花田清輝「復興期の精神」のころ

今日ツイッターでフォローし合っているかたが「花田清輝」のbotをリツィートしてくださった。すぐにフォローしてツィートを読むと、これが花田清輝の話し方だったよなとうなづける言葉があった。
きっかけはなんだったのか覚えていないが、60年代はずっと花田清輝のファンだった。「復興期の精神」はバイブルのようなもので、西欧へのあこがれをかき立ててくれた。何度も何度も読んで記憶していたくらいだから、文章の最初がわかれば、いまでも続きを暗唱できるかもしれない。

わたしは孤独な文学少女だったが、和文タイプの教室で知り合った人の彼氏のTがやっている同人雑誌の仲間に入れてもらった。そのT氏や中心になっていた労演事務局の人などと知り合って、タイプ印刷の冊子に原稿を載せてもらった。
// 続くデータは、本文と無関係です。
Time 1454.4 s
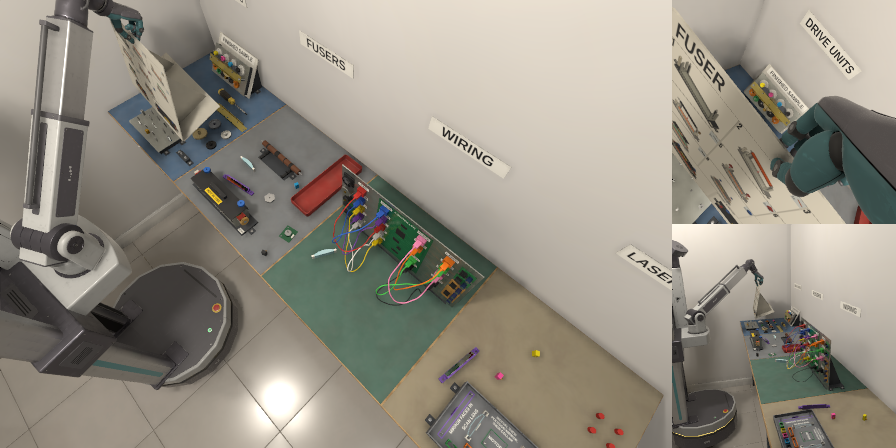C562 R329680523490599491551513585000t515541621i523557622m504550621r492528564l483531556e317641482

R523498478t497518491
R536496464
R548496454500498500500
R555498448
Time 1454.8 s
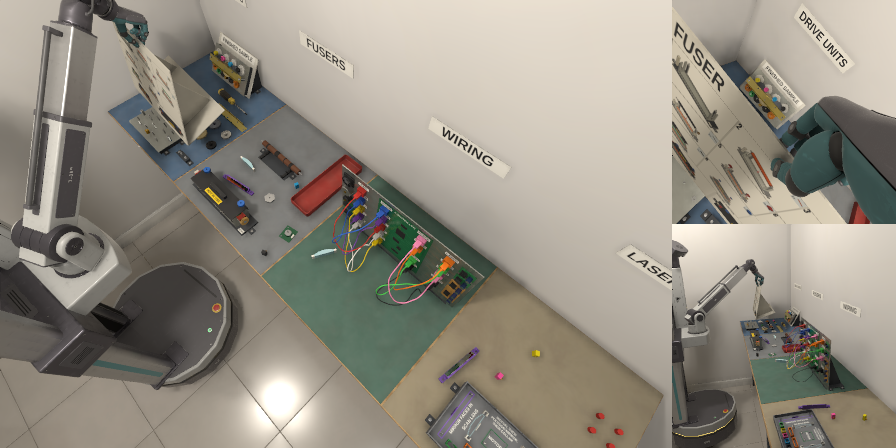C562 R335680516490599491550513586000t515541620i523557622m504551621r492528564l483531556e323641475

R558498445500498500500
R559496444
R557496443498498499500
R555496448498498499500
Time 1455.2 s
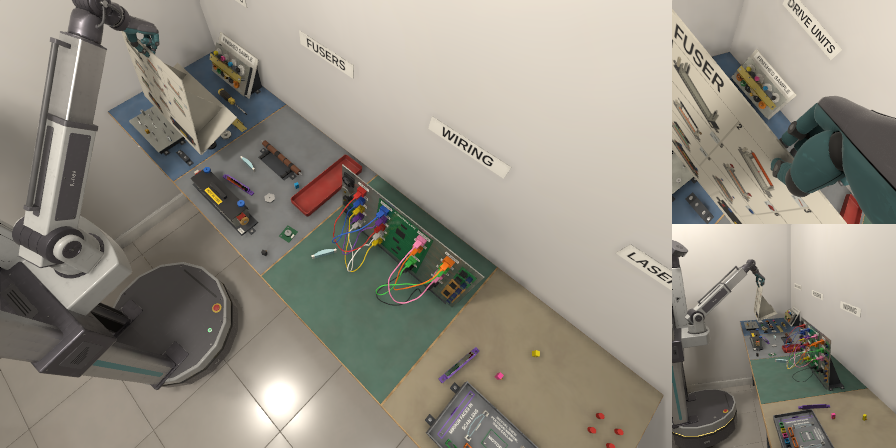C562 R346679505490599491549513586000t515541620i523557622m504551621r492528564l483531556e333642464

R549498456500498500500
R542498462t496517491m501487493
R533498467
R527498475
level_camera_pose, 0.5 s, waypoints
そういうときに知った花田清輝だった。
あるとき文芸講演会があり5人ほどの講演者の中に花田清輝と野間宏が入っていると聞いた。わりと広い会場だったがどこだったんだろう。
花田清輝はかっこ良かった。ハンカチをポケットから出して両手で持ち替えつつ話していた。内容は忘れたがハンカチを持っていたことだけは覚えている。「だれかくみこにあのハンカチをもらってきてやれや」とからかわれたが、それを言ったK氏が亡くなったと人づてに聞いた。そのときいたWさんとT氏が亡くなったのを最近ネットで知った。

60年代も後半になると「アヴァンギャルド芸術」「近代の超克」「もう一つの修羅」を読んだがそれほどの熱狂はなく、「復興期の精神」で花田さんがふれている作家や、もっと新しい作家の作品を読むようになっていった。
花田さんはその後はけっこう有名になったみたいで、父親が読んでいた文芸雑誌に「ヴィクター・マチュアに似ている」と写真付きで出ていた。たしかに似ていた。ヴィクター・マチュアが「サムソンとデリラ」に出ていたころの話だ。
そうそう、ミステリを書くと言われていたように覚えているが結局書いてないのかな。チェスタートンのことを書いていたのを思い出した。

わたしは運がよくて、探さなくても文学仲間に恵まれたし、山に登ってみようと思う前に登山青年が目の前に現れた。音楽もしかりでいろんな分野のかたと知り合いになっていまにいたる。パソコンとネットでは相方にお世話になっているがこれも運命のなせるわざ(笑)。

なんか最近はツイッターで昔読んだ本や昔見た映画を思い出させてもらうことが多い。思い出したことはぼちぼちと書いていこう。